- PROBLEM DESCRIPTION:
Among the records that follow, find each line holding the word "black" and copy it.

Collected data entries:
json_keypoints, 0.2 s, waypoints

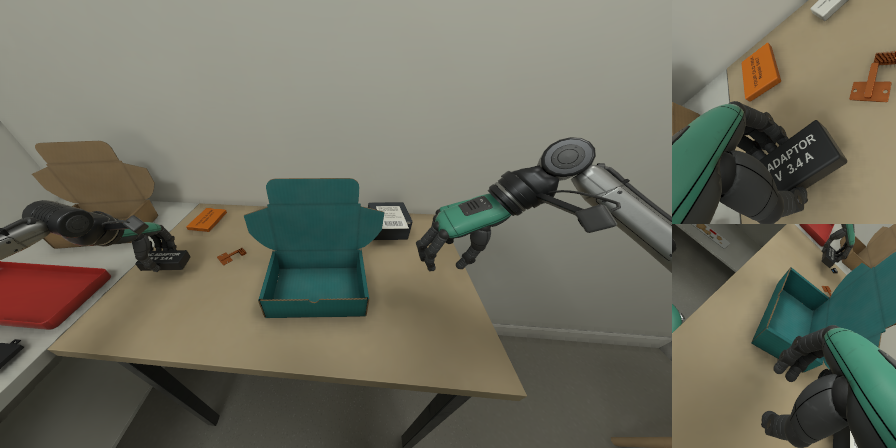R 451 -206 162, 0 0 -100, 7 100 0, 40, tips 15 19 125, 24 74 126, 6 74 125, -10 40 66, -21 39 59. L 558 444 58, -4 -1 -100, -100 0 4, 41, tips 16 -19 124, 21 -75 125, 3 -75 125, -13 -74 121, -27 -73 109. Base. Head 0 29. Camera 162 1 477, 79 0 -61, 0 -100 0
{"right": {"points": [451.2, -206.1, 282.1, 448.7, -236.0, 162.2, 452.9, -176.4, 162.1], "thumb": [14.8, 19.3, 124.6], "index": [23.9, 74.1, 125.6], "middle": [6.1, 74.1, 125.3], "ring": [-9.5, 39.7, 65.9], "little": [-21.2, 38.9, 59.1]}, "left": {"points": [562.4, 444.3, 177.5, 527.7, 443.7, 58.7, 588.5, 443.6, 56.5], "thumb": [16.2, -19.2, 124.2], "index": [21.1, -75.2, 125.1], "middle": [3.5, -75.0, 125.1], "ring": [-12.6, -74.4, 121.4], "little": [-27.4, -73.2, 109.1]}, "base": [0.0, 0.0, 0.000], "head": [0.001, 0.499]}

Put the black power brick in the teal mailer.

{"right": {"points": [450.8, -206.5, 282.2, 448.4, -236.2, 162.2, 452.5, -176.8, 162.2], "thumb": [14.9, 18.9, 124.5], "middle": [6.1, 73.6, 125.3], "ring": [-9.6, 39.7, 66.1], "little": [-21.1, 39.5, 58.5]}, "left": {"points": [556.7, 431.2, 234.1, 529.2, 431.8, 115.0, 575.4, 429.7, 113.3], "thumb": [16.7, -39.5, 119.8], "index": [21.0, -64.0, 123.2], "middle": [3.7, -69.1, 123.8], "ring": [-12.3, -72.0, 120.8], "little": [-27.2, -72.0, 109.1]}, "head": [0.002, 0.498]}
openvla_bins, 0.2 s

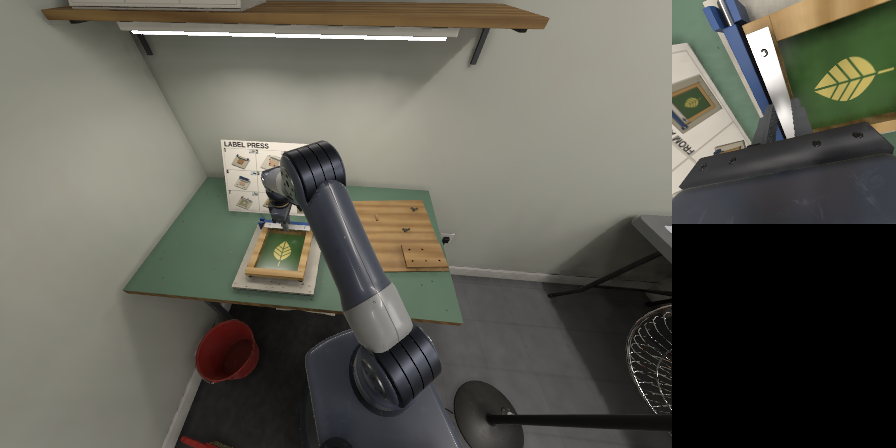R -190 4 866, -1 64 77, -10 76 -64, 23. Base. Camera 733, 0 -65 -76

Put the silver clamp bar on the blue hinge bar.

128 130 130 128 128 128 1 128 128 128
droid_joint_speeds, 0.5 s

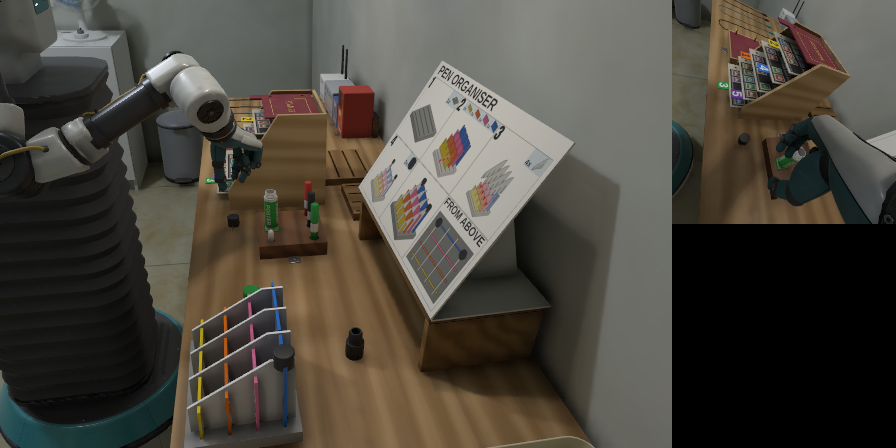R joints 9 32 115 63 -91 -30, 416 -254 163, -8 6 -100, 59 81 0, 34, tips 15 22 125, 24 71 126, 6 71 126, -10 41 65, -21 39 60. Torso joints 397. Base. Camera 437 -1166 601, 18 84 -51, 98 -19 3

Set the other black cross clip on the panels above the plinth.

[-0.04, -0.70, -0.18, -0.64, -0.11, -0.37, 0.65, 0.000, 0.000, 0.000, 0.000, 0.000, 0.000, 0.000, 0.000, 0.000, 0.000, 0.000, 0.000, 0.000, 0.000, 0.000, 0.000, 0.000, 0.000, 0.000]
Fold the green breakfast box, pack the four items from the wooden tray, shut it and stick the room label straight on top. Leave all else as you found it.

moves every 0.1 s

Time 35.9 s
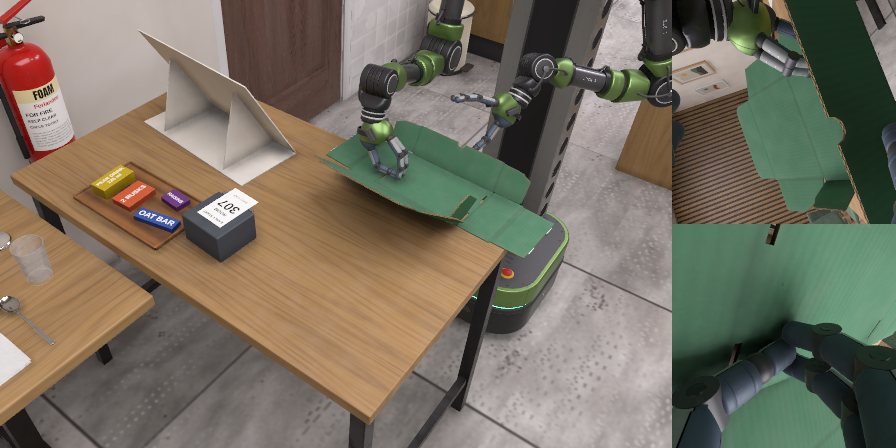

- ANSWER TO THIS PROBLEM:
Put the black power brick in the teal mailer.
Set the other black cross clip on the panels above the plinth.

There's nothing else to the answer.